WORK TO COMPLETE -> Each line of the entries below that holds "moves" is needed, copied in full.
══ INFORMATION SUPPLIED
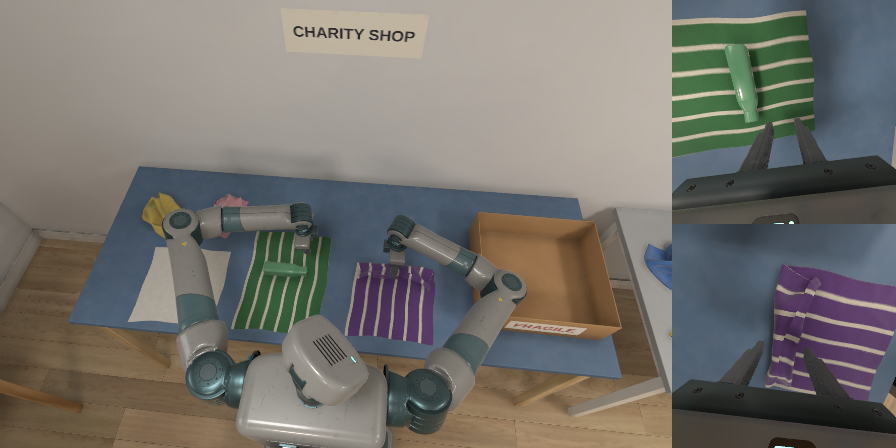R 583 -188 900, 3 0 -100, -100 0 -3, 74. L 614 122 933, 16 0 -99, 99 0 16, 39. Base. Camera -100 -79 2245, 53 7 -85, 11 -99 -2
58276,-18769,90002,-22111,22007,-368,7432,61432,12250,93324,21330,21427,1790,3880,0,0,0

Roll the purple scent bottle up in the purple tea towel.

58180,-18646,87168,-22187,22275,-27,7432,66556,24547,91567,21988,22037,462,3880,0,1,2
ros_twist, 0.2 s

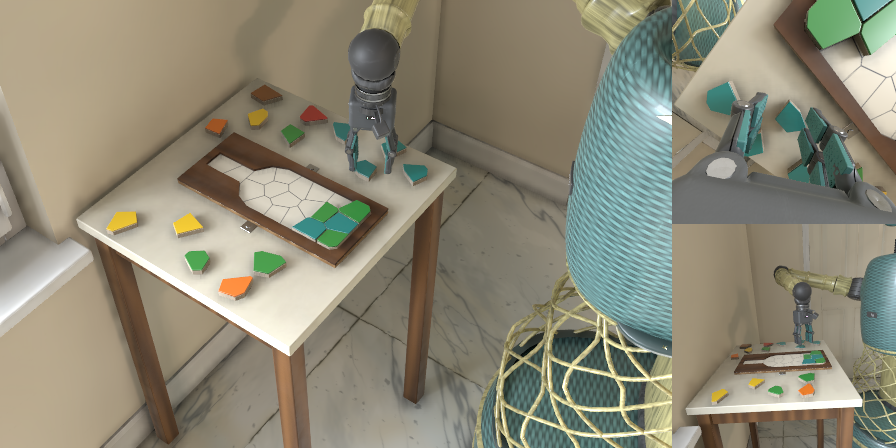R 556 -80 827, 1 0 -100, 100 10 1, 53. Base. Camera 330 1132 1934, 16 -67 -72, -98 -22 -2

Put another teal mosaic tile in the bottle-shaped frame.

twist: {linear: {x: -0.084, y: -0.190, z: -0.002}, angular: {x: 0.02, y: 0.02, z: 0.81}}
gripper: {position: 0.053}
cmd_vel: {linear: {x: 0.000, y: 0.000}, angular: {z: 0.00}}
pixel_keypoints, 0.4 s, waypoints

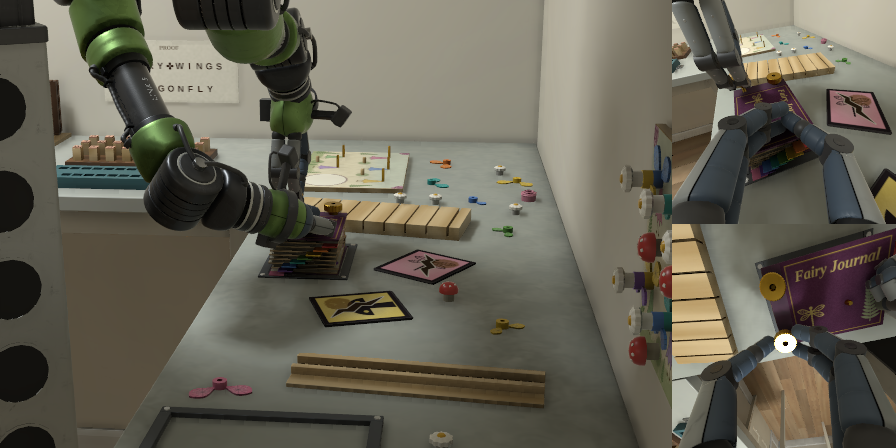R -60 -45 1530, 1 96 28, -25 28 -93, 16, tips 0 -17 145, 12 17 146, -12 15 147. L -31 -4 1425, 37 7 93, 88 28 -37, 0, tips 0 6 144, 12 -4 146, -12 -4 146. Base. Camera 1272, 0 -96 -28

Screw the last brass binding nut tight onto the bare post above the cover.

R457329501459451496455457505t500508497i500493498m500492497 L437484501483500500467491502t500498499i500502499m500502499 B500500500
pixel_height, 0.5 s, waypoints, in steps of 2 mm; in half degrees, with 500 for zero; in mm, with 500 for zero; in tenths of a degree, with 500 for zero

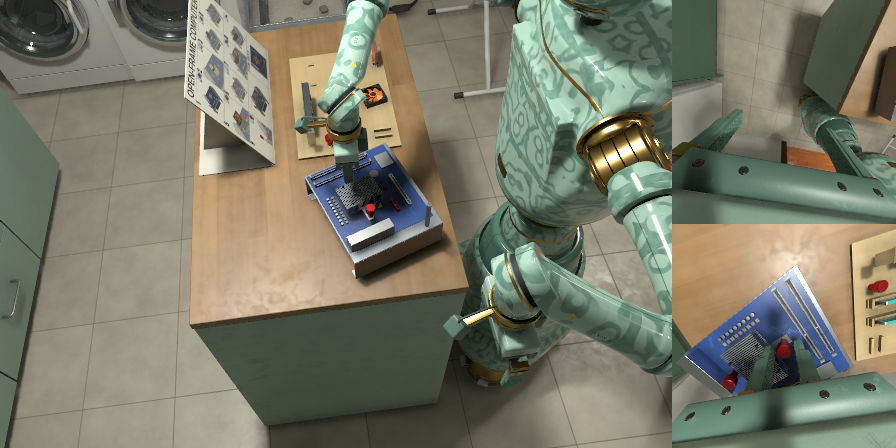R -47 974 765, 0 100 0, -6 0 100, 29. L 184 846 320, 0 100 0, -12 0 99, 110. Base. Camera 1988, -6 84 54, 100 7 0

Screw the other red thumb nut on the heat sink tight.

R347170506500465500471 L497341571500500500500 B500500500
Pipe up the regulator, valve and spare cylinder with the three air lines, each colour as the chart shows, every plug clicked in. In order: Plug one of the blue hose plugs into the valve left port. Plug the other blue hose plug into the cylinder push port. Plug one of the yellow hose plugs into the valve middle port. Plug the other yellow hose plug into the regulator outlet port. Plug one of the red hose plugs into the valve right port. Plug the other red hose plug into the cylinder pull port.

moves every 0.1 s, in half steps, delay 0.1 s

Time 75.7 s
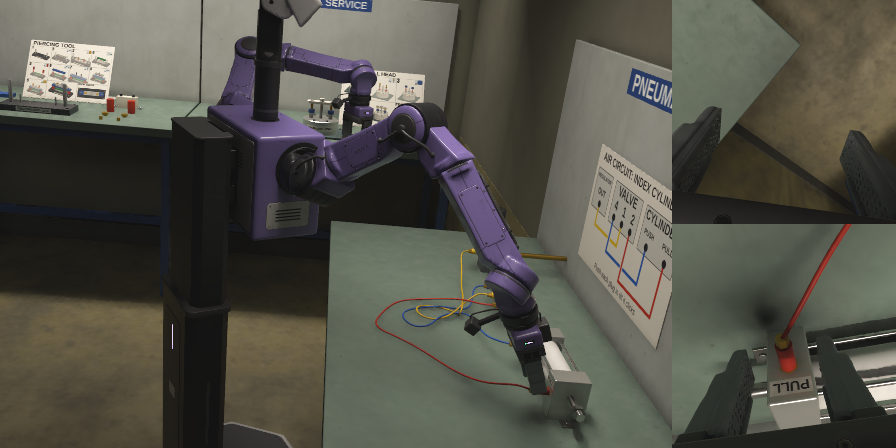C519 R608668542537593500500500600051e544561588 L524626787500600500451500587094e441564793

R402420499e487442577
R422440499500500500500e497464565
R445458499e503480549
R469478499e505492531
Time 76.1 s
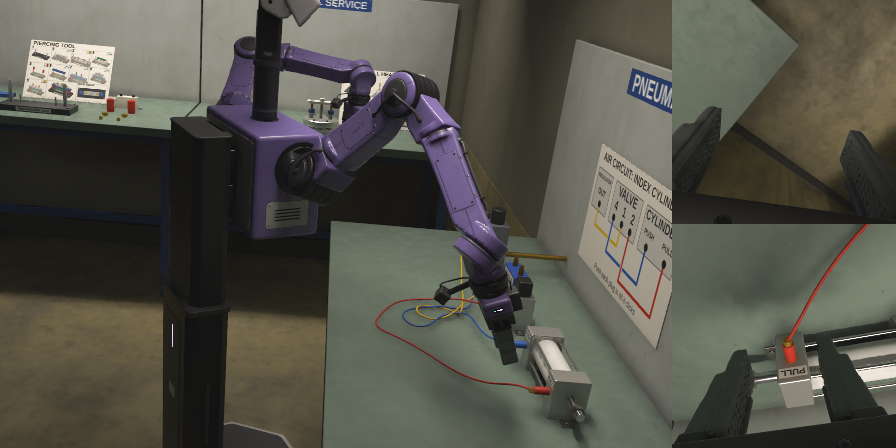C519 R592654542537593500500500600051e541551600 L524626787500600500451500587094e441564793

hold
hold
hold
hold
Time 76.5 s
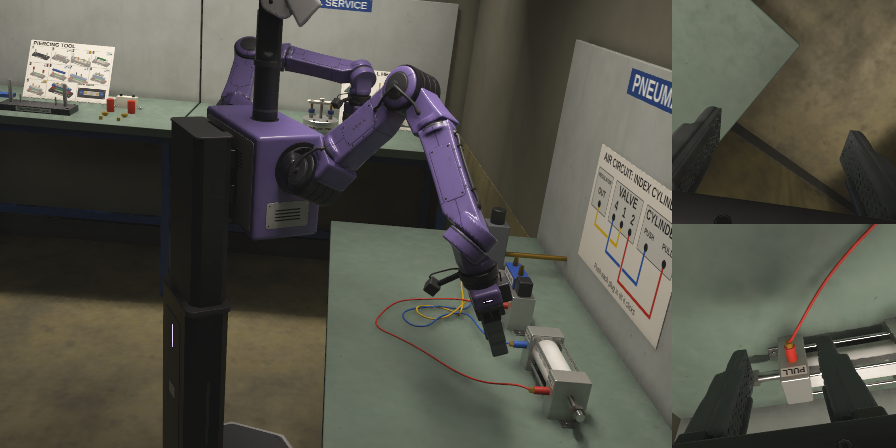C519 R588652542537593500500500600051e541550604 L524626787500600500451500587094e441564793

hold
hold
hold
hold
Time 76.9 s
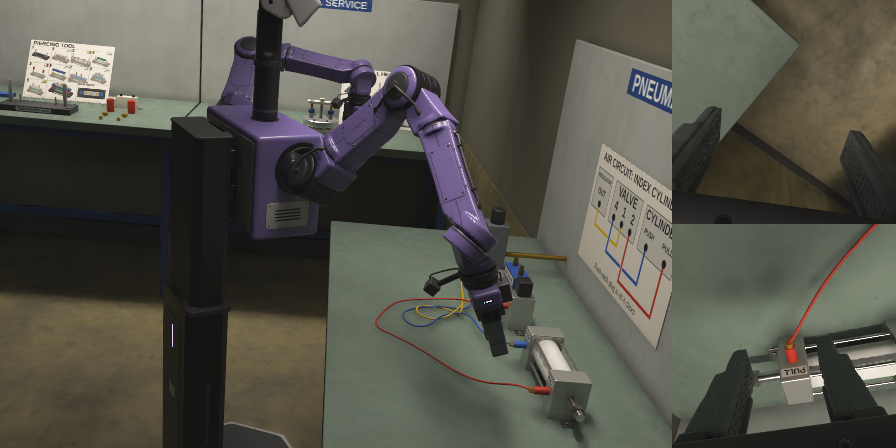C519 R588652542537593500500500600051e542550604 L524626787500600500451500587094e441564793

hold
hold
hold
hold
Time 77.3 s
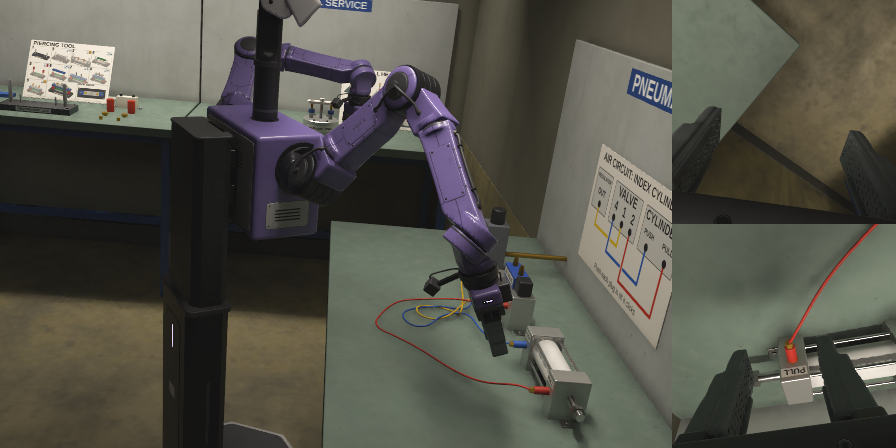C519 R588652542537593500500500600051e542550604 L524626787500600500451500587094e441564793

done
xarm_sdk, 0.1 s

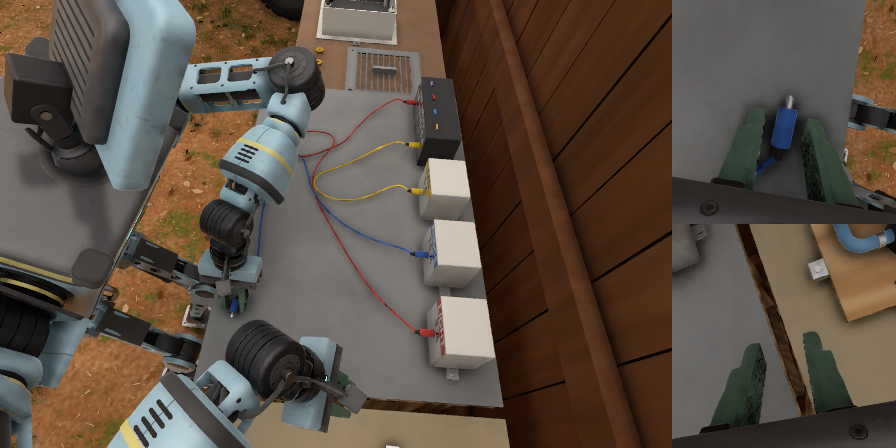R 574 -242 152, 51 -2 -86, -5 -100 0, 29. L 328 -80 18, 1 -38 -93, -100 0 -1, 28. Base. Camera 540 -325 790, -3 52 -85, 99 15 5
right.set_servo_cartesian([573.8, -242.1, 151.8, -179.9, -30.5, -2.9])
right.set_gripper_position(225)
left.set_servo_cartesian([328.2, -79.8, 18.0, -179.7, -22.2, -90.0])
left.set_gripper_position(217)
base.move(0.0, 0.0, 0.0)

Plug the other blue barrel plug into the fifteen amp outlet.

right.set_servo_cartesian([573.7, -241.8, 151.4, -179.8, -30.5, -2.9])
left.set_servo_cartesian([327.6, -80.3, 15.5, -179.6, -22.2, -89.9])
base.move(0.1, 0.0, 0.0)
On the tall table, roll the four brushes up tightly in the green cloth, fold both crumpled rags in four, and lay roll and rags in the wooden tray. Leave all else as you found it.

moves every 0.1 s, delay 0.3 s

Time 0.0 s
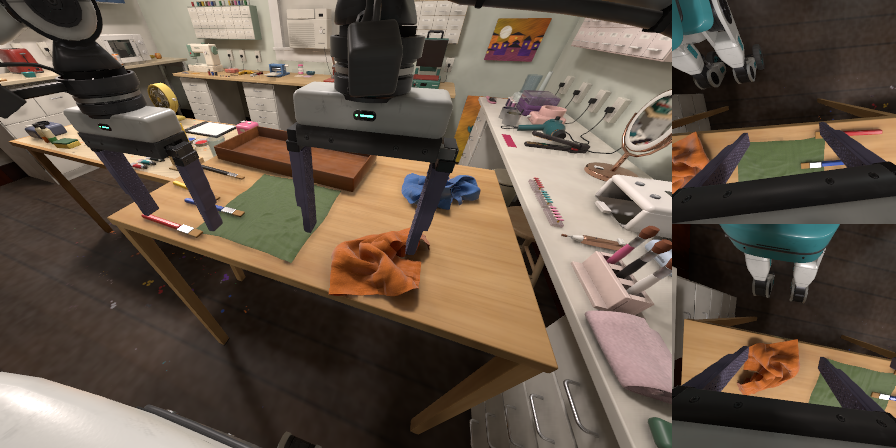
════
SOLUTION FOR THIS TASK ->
moves every 0.1 s, in half steps, delay 0.1 s
moves every 0.1 s, delay 0.3 s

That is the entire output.